D’autant plus que la pandémie pourrait avoir accentué cet effet. “Pendant la pandémie, les directives de distanciation sociale nous ont constamment rappelé la menace des foules. Ainsi, au cours des deux dernières années, nos cerveaux ont été entraînés à être encore plus défensifs face aux foules. Avec l’inconfort accru induit par la foule après la crise du Covid, nous nous attendons à ce que le temps de trajet en métro paraisse encore plus long”, explique Saeedeh Sadeghi qui a réalisé cette expérience en 2019. Dans les colonnes du site d’information Cornell Chronicle, les chercheurs précisent que ce sentiment pourrait pousser certains usagers à utiliser leur voiture à la place des transports en commun. Ce qui engendrerait plus de pollution dans une atmosphère déjà saturée en CO2. “Il faut rendre les voyages plus agréables ! Nos résultats ont montré que ce n’est pas l’encombrement en soi, mais le stress qu’il engendre, qui fait qu’un voyage semble plus long. On pourrait, par exemple, mettre des fenêtres plus grandes dans les rames pour atténuer, dans une certaine mesure, la sensation désagréable d’être submergé par la foule”, propose le coauteur de l’étude.
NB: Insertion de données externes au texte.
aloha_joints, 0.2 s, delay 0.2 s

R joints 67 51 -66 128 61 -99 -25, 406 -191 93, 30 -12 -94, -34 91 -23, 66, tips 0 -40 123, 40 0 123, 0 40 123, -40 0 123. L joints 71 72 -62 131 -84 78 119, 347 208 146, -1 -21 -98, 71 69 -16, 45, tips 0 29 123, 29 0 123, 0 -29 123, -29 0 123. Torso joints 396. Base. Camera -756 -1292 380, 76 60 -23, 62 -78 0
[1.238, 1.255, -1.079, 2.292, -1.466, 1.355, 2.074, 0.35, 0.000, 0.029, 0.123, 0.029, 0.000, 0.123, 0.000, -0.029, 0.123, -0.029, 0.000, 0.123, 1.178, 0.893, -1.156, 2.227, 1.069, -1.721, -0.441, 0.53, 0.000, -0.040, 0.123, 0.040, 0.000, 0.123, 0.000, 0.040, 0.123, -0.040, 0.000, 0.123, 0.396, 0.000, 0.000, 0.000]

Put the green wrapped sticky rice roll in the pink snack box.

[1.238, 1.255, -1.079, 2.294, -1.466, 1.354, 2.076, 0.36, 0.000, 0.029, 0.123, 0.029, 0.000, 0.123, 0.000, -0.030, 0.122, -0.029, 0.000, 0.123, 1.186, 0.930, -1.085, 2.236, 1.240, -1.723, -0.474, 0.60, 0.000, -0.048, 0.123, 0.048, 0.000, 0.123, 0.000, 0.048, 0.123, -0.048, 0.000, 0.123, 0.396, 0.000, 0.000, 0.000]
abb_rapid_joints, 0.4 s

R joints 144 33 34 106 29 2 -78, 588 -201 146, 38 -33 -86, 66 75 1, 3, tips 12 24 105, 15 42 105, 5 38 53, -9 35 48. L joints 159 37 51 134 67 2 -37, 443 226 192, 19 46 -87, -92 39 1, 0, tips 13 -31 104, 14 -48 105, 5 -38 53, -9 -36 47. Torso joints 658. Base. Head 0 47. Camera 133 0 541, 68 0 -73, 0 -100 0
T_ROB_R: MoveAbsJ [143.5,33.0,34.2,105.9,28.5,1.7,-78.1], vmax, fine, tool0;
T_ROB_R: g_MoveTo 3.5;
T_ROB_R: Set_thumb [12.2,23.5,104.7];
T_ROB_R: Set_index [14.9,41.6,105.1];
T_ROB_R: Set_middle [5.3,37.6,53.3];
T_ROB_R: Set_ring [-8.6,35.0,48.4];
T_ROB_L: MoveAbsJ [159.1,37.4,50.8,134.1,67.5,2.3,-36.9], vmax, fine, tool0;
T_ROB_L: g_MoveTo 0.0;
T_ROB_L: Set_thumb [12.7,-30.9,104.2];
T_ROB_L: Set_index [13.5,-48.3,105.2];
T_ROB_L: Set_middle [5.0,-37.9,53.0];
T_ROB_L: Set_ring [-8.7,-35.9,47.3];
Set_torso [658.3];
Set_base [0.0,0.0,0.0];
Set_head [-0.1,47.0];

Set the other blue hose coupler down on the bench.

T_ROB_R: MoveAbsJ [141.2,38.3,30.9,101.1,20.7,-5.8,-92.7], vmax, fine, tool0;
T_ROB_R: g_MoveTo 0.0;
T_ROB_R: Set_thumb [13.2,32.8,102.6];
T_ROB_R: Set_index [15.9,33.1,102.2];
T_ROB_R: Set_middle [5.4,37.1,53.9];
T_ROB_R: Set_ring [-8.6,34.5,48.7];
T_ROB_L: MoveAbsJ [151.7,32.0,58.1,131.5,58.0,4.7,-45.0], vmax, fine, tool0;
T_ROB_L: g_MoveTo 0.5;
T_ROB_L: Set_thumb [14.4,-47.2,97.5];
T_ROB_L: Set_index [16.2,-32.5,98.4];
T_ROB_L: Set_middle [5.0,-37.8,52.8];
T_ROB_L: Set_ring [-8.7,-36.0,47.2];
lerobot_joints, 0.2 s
Une expérience prometteuse mais limitée

En dépit de son côté novateur avec l’utilisation de la réalité virtuelle pour reproduire des conditions plus proches du quotidien, cette étude présente un certain nombre de limites. Elles sont à la fois techniques et expérimentales. “Même si notre simulation est très réaliste, les avatars ont toujours un aspect différent de vrais individus. De plus, les participants de l’expérience devaient seulement imaginer qu’ils se dirigeaient vers une destination, mais ils se trouvaient physiquement dans la salle d’expérience située dans un bâtiment du campus universitaire”, souligne le chercheur de Cornell auprès de Sciences et Avenir.

Pour avoir des résultats plus probants, il estime qu’il faudrait réaliser une expérience plus photoréaliste à laquelle s’ajouterait des stimuli touchant les 5 sens pour simuler une foule de la manière la plus juste possible. Cette expérience passe aussi à côté de nombreux facteurs pouvant modifier la perception temporelle. “Il faut aller plus loin, par exemple s’intéresser aux types de personnes présentes dans le transport. Avons-nous la même perception des durées lorsque le métro est rempli d’enfants ou de personnes âgées ? Et si une femme est entourée d’hommes dans une rame, son potentiel sentiment d’insécurité peut-il modifier son rapport au temps ? Il faudrait une approche plus psychosociale. Il y a sûrement plein de facteurs inter-individuels à évaluer”, souligne Sylvie Droit-Volet. “Cette étude est originale et permet de faire rentrer le quotidien dans nos labos. Pour le moment, c’est insuffisant. C’est une première étude, mais l’utilisation de la réalité virtuelle est un bon moyen d’aborder la complexité du quotidien. C’est la prochaine étape des études psychosociales », conclut la professeure en psychologie sociale et cognitive.